I am searching the web for examples of big companies optimising for latency. In this and this article, I find the following:
- Amazon found that every 100ms of latency cost them 1% in sales.
- A broker could lose $4 million in revenues per millisecond if their electronic trading platform is 5 milliseconds behind the competition.
- In 2006, Google found an extra .5 seconds in search page generation time dropped traffic by 20%.
- As for their maps, reducing the size of the page from 100KB to 80KB made their traffic shoot up by 10% in the first week and then 25% in the following three weeks.
The value of values
By far my favourite kind of technical writing is the one that concerns values. What's important for you might not be as important for me, or even important at all. Therefore, the first thing to establish is what one does and does not prioritise.

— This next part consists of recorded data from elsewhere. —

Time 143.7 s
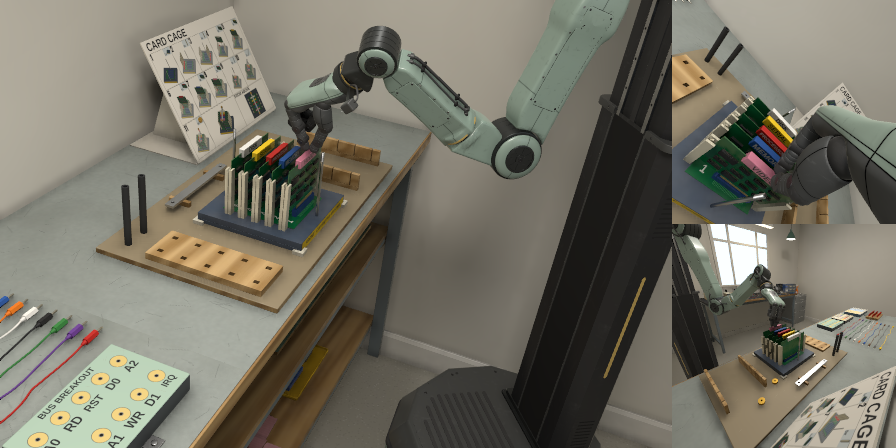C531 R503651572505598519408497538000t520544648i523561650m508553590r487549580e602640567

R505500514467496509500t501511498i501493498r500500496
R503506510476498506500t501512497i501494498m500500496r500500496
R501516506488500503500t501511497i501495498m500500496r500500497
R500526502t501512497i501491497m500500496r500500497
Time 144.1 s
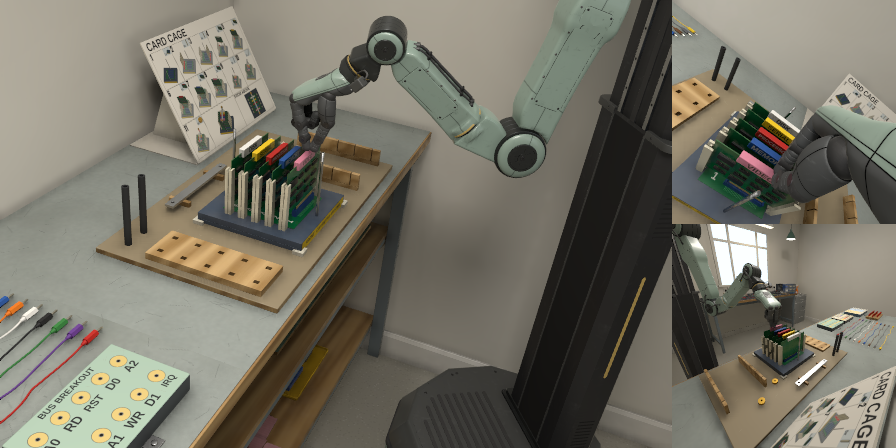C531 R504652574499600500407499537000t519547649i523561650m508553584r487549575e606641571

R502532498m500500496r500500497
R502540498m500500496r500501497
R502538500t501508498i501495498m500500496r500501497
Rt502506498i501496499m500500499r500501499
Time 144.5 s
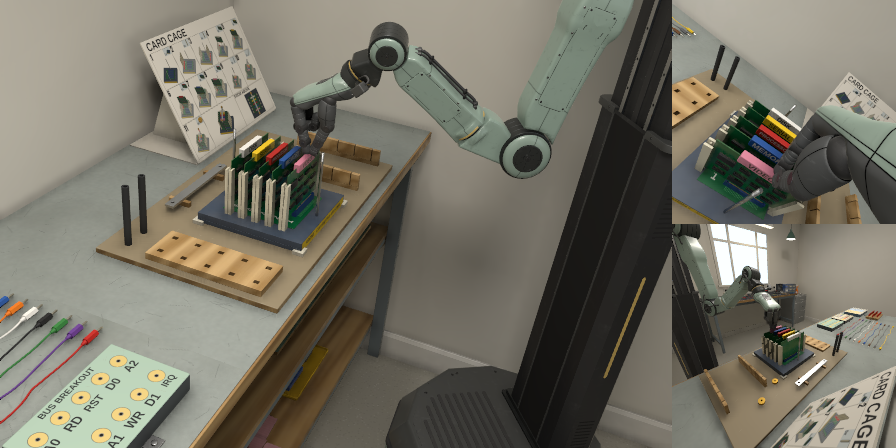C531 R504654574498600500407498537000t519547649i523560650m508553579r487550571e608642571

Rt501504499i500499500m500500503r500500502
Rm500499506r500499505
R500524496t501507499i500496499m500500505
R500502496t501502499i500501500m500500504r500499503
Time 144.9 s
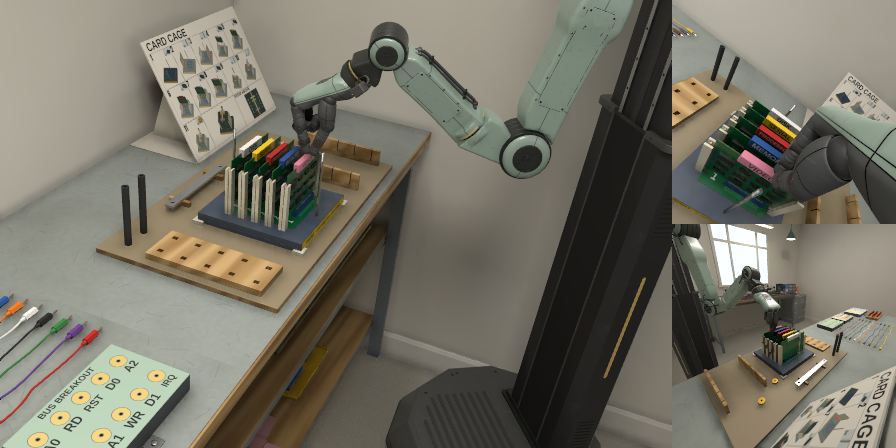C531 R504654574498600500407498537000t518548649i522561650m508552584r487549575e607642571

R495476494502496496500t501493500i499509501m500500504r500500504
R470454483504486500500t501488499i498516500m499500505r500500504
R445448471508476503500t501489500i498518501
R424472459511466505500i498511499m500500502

My favourite talks on the matter are, first of all the one by Scott Myers, secondly the one by Steve Klabnik, and thirdly the one by Bryan Cantrill (which also has a transcript).
In the present article, I want to establish latency as one value that nobody has the luxury of ignoring. As the above examples hopefully clarified, humans are strikingly sensitive to even small changes in latency, to the point where a latency of 2ms can be noticeable –as in the case of Patapon– and a latency of 60ms can be insufferable—as in the case of the musicians.
Spare a thought about your latency. Your users will thank you.